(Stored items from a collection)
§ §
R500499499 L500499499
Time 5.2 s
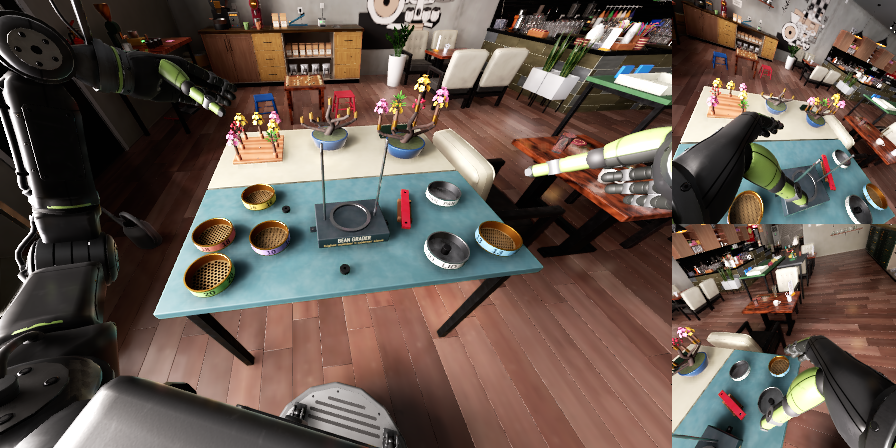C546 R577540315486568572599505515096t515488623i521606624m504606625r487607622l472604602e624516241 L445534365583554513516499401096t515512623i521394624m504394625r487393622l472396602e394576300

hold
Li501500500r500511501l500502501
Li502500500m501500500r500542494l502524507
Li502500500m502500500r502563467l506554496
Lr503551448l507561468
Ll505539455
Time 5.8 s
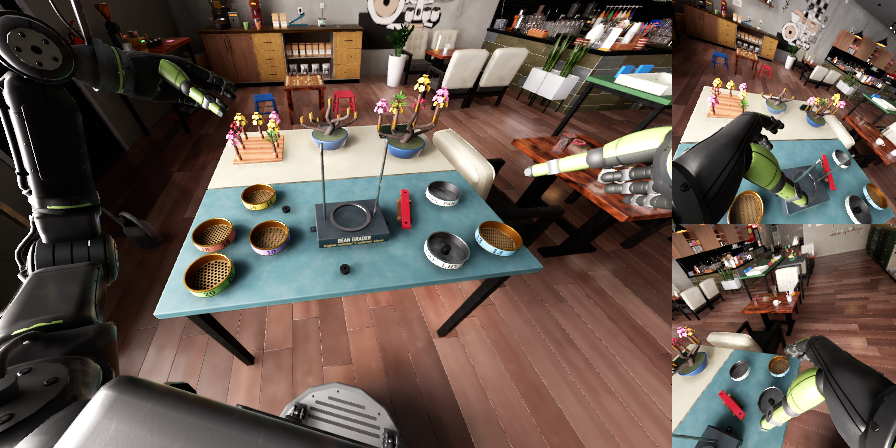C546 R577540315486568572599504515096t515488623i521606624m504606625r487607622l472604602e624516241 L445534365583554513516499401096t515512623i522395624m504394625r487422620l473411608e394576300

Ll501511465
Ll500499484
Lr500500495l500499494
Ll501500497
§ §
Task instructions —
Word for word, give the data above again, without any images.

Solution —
R500499499 L500499499
Time 5.2 s
C546 R577540315486568572599505515096t515488623i521606624m504606625r487607622l472604602e624516241 L445534365583554513516499401096t515512623i521394624m504394625r487393622l472396602e394576300

hold
Li501500500r500511501l500502501
Li502500500m501500500r500542494l502524507
Li502500500m502500500r502563467l506554496
Lr503551448l507561468
Ll505539455
Time 5.8 s
C546 R577540315486568572599504515096t515488623i521606624m504606625r487607622l472604602e624516241 L445534365583554513516499401096t515512623i522395624m504394625r487422620l473411608e394576300

Ll501511465
Ll500499484
Lr500500495l500499494
Ll501500497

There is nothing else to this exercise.